Kutire (Brong Ahafo) 28 May '99

 

Large quantities of Okro are getting rotten in the Berekum district due to lack of ready market.

Particularly hit by the glut is the farming community of Kutire, where over one hundred vegetable farmers routinely throw away baskets of okro daily because they cannot find an outlet for their produce.

Consequently, most of them are finding it extremely difficult to recoup their investments to re-pay loans or pay their children's school fees.

The regional chairperson of the Ghana National Association of Farmers and Fisherman (GNAFF), Madam Yaa Badu, today visited the affected farmers at Kutire, near Berekum, to ascertain how best they could be helped.

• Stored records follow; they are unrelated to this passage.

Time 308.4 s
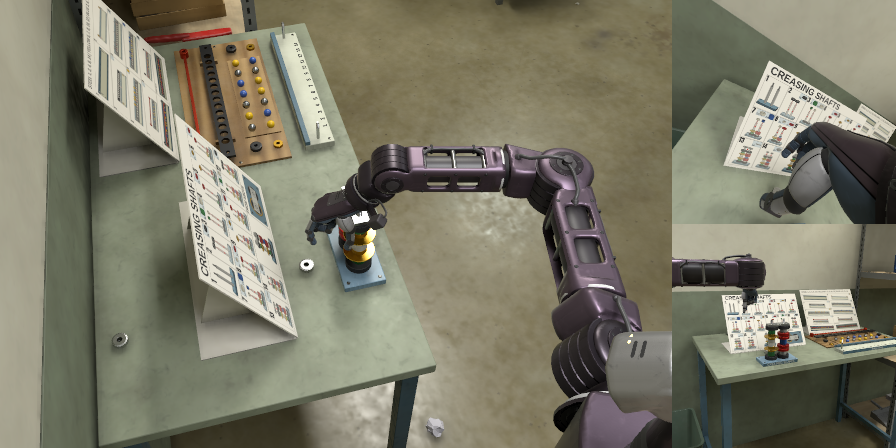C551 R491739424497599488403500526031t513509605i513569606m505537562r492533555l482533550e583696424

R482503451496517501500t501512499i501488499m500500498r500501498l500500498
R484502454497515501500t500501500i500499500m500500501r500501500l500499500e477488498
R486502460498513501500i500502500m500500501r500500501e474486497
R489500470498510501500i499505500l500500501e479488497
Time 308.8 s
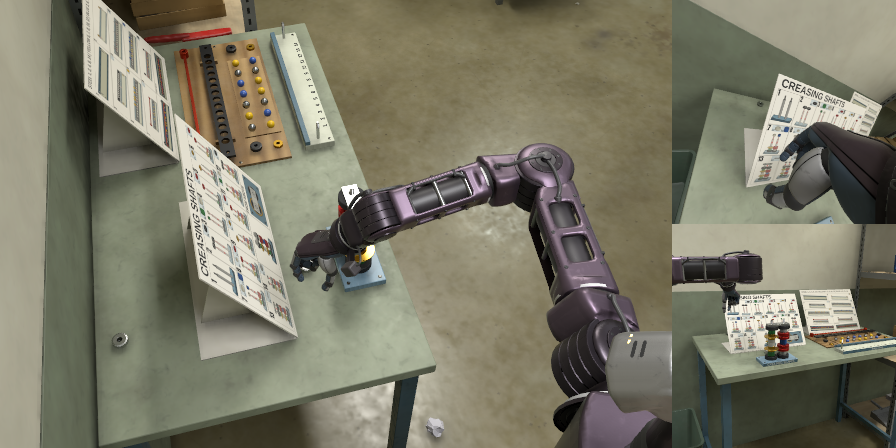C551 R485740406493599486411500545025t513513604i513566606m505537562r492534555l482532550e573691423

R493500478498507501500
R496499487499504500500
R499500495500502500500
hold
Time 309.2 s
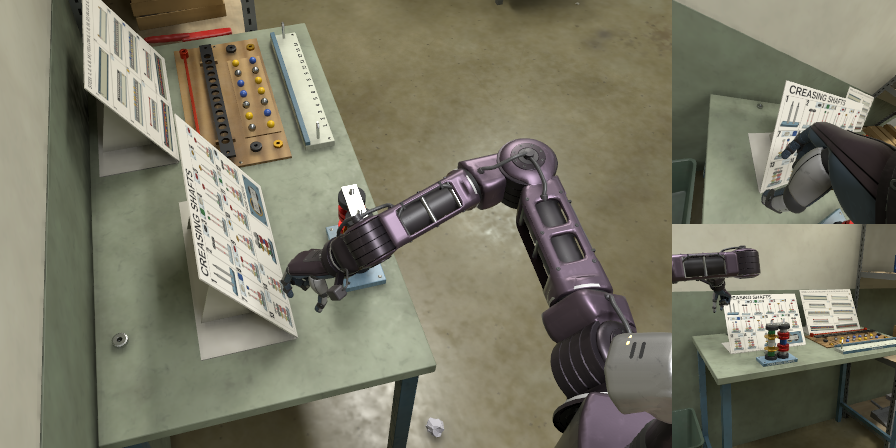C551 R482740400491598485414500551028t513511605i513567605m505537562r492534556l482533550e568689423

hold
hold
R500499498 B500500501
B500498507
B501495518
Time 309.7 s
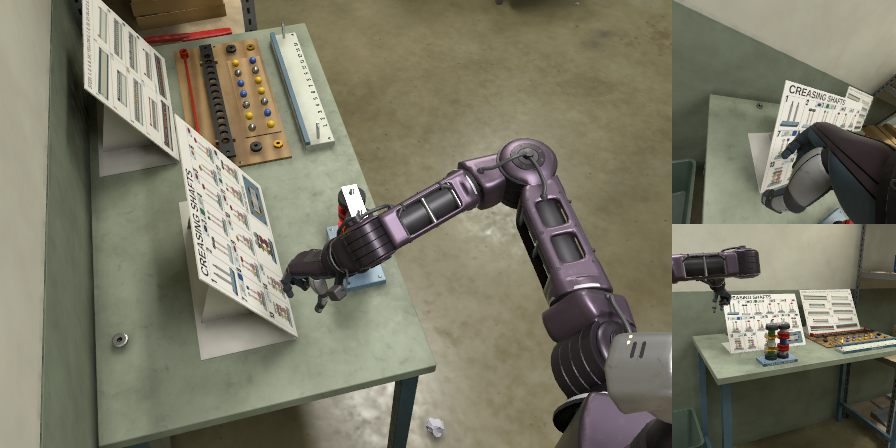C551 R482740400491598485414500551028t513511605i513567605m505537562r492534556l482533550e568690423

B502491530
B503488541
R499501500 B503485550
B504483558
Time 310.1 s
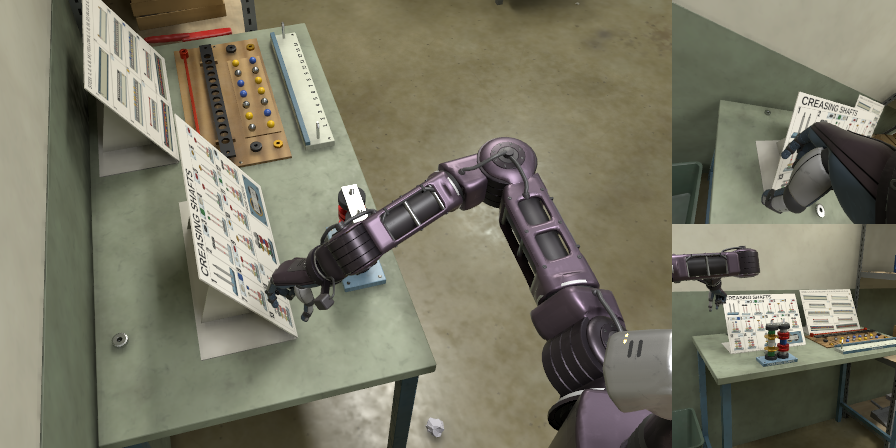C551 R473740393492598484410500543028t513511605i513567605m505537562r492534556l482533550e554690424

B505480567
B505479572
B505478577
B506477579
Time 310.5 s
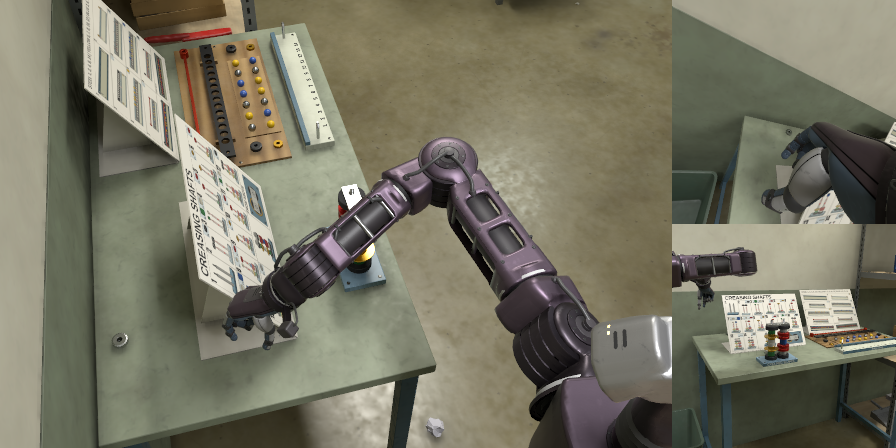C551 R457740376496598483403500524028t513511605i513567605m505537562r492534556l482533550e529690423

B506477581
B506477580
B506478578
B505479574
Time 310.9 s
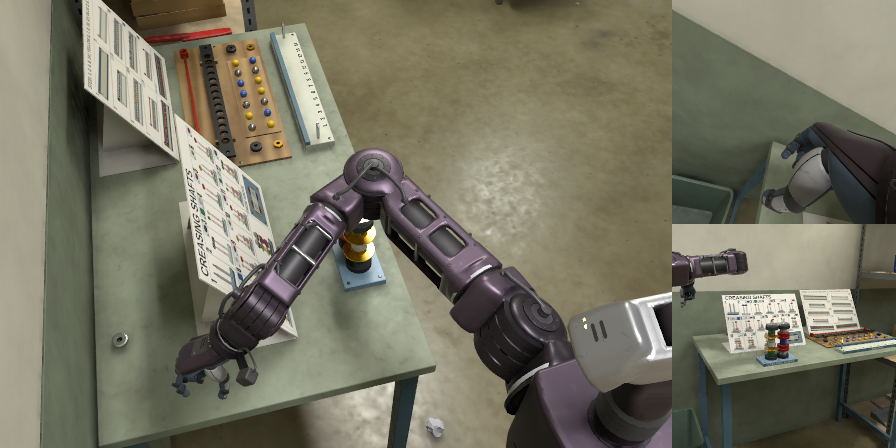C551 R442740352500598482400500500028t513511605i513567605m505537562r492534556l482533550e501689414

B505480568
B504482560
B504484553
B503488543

Madam Badu described the situation as "pathetic and demoralising", and said the association is arranging for extensive radio announcements on the glut to help attract buyers for them.

She disclosed that because of the critical nature of the situation, the association has put in place a package under which the produce of registered members would be purchased by the GNAFF for re-sale in Accra.

Madam Badu appealed to vegetable traders in the urban centres, especially those in Accra, to go to Kutire and other communities, such as Mpatapo, for their okro purchases to save the farmers from financial disaster.

One of the affected farmers, Mr Thomas Kwadwo Gyamfi, 31, said this year's harvest has been exeptionally good, because of the adoption of modern methods of farming imparted to them by agricultural extension officers at the beginning of the farming season.

Mr Gyamfi noted that the adoption of the modern methods has brought about the mixed blessing of bumper harvest and low prices.As a result, a medium size basket of okro, which should be sold at 7,000 cedis, is being bought at 3,000 cedis.

Mr Gyamfi said proceeds from sales of the okro is so low that farmers in their desperate attempt to find market walk on foot for about five kilometres to Berekum with their produce, because they cannot afford the cost of transport.